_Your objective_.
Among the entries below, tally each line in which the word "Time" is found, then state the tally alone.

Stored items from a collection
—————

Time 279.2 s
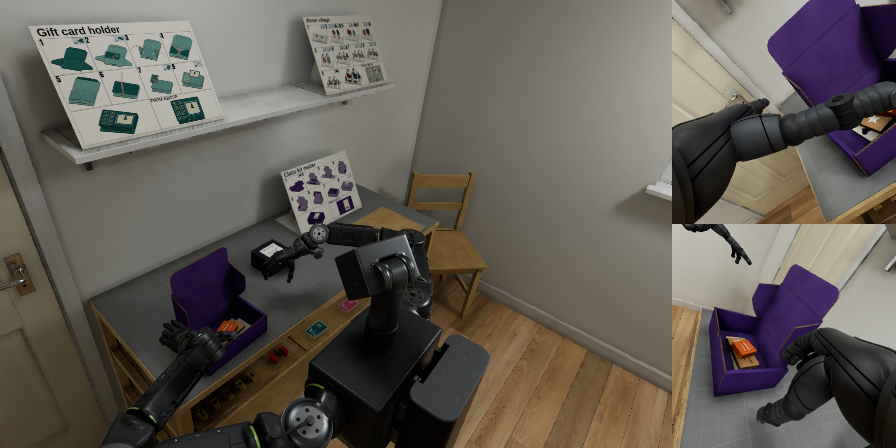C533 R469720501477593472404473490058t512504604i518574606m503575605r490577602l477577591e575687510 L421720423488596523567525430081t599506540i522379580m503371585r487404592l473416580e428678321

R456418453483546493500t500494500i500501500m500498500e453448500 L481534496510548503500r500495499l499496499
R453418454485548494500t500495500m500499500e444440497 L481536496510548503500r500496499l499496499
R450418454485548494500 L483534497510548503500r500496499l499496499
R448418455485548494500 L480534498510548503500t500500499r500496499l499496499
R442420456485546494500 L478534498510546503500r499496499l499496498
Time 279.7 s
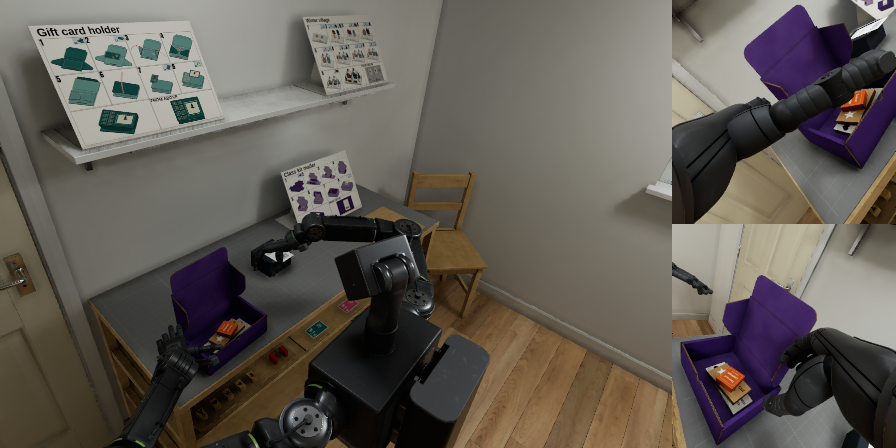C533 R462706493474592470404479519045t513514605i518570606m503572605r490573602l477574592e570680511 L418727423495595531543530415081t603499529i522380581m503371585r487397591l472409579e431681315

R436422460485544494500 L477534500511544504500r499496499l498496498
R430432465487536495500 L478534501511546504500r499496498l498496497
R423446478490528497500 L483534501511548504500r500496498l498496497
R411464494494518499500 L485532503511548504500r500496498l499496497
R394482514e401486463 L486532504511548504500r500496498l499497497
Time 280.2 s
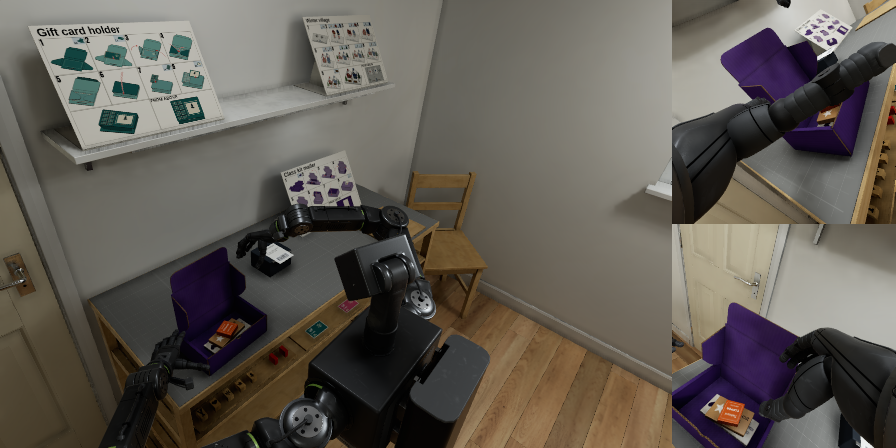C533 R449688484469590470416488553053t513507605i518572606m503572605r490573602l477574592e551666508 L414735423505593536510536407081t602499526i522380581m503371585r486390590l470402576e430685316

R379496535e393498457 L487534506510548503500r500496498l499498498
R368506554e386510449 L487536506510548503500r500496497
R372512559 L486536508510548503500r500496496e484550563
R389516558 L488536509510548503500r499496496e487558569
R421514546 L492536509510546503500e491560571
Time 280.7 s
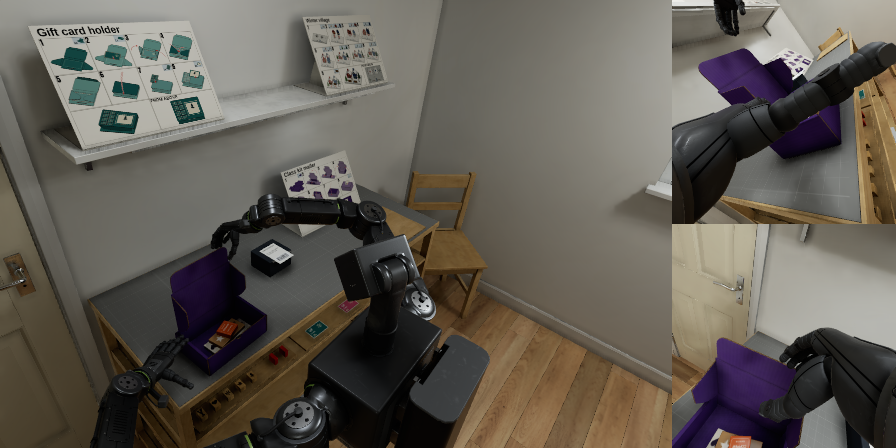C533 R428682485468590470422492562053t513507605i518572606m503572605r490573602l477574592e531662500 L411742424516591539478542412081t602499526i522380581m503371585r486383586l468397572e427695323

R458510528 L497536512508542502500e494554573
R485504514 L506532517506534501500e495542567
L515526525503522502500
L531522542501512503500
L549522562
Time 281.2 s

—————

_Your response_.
5